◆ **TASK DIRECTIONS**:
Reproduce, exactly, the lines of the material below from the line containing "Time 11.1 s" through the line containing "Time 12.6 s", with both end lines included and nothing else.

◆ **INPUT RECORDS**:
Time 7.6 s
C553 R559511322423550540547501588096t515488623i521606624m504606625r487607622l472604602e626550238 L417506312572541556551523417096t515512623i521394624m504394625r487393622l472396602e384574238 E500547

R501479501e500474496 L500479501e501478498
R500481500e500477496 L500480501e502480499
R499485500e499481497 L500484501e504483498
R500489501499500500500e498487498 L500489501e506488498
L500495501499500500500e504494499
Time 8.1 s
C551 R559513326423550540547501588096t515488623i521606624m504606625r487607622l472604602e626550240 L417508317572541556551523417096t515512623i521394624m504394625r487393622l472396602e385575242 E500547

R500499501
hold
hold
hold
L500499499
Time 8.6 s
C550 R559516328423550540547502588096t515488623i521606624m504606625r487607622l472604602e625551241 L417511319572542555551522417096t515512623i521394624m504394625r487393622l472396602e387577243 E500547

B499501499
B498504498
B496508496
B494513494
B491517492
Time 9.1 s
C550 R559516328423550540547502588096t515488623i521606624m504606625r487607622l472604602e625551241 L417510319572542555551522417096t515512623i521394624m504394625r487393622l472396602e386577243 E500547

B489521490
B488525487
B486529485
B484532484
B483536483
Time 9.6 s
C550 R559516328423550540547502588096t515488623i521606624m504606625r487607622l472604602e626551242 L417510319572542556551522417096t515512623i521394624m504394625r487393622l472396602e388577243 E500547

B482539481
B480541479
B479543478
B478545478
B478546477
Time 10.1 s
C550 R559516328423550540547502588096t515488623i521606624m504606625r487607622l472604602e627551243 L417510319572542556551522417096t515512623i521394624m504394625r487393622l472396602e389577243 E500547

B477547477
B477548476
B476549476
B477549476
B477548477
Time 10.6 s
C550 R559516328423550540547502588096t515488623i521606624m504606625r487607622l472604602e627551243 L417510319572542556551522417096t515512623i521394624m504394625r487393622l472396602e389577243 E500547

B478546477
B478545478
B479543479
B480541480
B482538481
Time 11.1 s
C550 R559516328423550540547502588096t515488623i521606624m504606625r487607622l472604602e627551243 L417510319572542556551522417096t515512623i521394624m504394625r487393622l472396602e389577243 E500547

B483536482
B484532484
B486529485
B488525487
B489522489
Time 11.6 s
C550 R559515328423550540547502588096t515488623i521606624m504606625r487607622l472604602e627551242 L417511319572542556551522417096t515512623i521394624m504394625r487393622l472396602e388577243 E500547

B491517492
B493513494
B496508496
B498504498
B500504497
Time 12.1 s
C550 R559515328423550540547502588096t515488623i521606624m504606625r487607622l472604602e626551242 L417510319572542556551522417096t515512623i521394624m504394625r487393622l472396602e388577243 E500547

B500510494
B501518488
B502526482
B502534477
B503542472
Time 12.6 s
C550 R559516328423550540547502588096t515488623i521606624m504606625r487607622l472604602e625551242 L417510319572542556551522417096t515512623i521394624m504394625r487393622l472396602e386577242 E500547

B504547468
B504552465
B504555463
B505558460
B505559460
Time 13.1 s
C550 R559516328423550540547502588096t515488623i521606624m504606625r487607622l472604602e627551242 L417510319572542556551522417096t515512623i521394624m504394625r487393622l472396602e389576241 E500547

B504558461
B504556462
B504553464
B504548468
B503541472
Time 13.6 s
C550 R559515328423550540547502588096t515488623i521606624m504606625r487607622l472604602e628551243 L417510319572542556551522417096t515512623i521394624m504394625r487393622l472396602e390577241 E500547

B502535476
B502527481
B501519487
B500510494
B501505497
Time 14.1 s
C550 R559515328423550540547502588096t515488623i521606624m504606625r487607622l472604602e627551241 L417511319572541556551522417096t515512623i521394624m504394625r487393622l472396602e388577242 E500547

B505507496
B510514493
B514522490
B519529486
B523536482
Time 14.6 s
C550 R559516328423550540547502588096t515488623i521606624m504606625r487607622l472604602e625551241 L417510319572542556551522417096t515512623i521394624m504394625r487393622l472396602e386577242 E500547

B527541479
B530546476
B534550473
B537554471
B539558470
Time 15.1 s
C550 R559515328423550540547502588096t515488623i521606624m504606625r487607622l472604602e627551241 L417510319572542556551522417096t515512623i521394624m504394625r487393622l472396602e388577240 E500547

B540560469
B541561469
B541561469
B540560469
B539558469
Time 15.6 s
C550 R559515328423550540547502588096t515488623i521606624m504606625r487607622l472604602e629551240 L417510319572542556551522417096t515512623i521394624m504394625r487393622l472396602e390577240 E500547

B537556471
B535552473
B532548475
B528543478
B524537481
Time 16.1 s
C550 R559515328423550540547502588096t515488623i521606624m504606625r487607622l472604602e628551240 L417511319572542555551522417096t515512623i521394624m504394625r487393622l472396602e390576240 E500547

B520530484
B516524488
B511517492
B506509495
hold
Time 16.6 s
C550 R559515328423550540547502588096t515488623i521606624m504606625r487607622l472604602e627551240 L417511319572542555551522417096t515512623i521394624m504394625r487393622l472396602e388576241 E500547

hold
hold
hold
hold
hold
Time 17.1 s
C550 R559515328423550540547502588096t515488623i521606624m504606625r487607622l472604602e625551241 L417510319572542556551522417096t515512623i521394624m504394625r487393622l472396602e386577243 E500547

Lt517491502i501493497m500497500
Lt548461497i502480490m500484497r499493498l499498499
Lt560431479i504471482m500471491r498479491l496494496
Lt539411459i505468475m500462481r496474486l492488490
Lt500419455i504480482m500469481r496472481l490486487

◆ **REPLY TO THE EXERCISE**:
Time 11.1 s
C550 R559516328423550540547502588096t515488623i521606624m504606625r487607622l472604602e627551243 L417510319572542556551522417096t515512623i521394624m504394625r487393622l472396602e389577243 E500547

B483536482
B484532484
B486529485
B488525487
B489522489
Time 11.6 s
C550 R559515328423550540547502588096t515488623i521606624m504606625r487607622l472604602e627551242 L417511319572542556551522417096t515512623i521394624m504394625r487393622l472396602e388577243 E500547

B491517492
B493513494
B496508496
B498504498
B500504497
Time 12.1 s
C550 R559515328423550540547502588096t515488623i521606624m504606625r487607622l472604602e626551242 L417510319572542556551522417096t515512623i521394624m504394625r487393622l472396602e388577243 E500547

B500510494
B501518488
B502526482
B502534477
B503542472
Time 12.6 s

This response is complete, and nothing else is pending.